Et aujourd’hui, dans un monde au climat totalement altéré, qui est menacé par la plus importante pandémie mondiale de ces 100 dernières années, nous devons être suffisamment mûrs en tant qu’hommes politiques pour comprendre qu’il y a des choses plus importantes à discuter entre le Venezuela et l’Union européenne. C’est pourquoi j’appelle à la maturité de l’Union européenne, à la nécessité de rompre avec l’agenda étasunien. Le monde a besoin de politiques sérieuses.
Ils ne peuvent continuer à se gérer un agenda sous l’emprise de l’ego de Leopoldo López ou de Juan Guaidó
Car derrière chaque communiqué de l’UE, derrière chaque sanction, derrière chaque petite action, rapport ou poison qu’ils veulent faire subir à notre pays, il y a des centaines de milliers de personnes qui pourraient être touchées et c’est à la responsabilité que nous faisons appel.
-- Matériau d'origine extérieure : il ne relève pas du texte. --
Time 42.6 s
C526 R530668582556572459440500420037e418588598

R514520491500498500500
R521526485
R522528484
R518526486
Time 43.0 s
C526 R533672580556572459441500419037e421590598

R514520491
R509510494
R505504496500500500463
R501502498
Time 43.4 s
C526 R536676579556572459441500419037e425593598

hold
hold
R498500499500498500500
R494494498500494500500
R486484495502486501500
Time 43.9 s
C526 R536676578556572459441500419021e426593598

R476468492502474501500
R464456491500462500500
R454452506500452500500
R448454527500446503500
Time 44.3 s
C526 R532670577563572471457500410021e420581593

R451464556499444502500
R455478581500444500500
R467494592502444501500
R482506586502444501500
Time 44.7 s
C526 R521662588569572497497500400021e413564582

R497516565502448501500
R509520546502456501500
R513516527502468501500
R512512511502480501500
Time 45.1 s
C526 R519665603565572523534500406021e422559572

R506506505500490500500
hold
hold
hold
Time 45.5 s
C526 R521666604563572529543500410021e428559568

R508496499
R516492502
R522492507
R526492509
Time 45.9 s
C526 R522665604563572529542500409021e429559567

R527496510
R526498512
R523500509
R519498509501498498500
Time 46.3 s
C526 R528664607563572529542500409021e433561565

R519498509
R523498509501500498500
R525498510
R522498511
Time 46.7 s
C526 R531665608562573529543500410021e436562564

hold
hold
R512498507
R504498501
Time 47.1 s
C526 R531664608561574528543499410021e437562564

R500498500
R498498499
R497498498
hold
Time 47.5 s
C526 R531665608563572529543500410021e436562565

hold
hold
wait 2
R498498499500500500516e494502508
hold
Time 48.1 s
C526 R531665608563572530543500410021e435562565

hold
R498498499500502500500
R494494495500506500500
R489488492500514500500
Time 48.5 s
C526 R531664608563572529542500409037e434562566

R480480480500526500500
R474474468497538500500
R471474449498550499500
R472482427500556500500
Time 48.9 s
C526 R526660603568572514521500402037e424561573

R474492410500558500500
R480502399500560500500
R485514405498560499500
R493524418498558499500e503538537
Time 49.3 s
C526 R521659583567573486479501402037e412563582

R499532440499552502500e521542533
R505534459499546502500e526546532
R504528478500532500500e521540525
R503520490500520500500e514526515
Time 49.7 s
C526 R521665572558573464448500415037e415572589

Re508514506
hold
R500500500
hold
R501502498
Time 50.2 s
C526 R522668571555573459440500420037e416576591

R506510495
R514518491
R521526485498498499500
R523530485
Ils ne peuvent continuer à se gérer un agenda sous l’emprise de l’ego de Leopoldo López ou de Juan Guaidó, qui ne peut en aucun cas être le moteur d’une relation binationale aussi importante.
Il est impossible qu’aujourd’hui, en 2021, face aux défis mondiaux qui nous attendent, le premier geste de l’UE envers un pays qui vient d’élire une nouvelle Assemblée nationale soit de sanctionner, au lieu de construire un pont, d’effectuer une visite officielle, de nommer une délégation et de contribuer à la paix, à la stabilité, à la résolution des besoins critiques que les misérables sanctions américaines nous ont imposés. Je crois que le monde attend autre chose de l’Europe, et nous aussi. Personnellement, je préfère continuer à croire que c’est possible.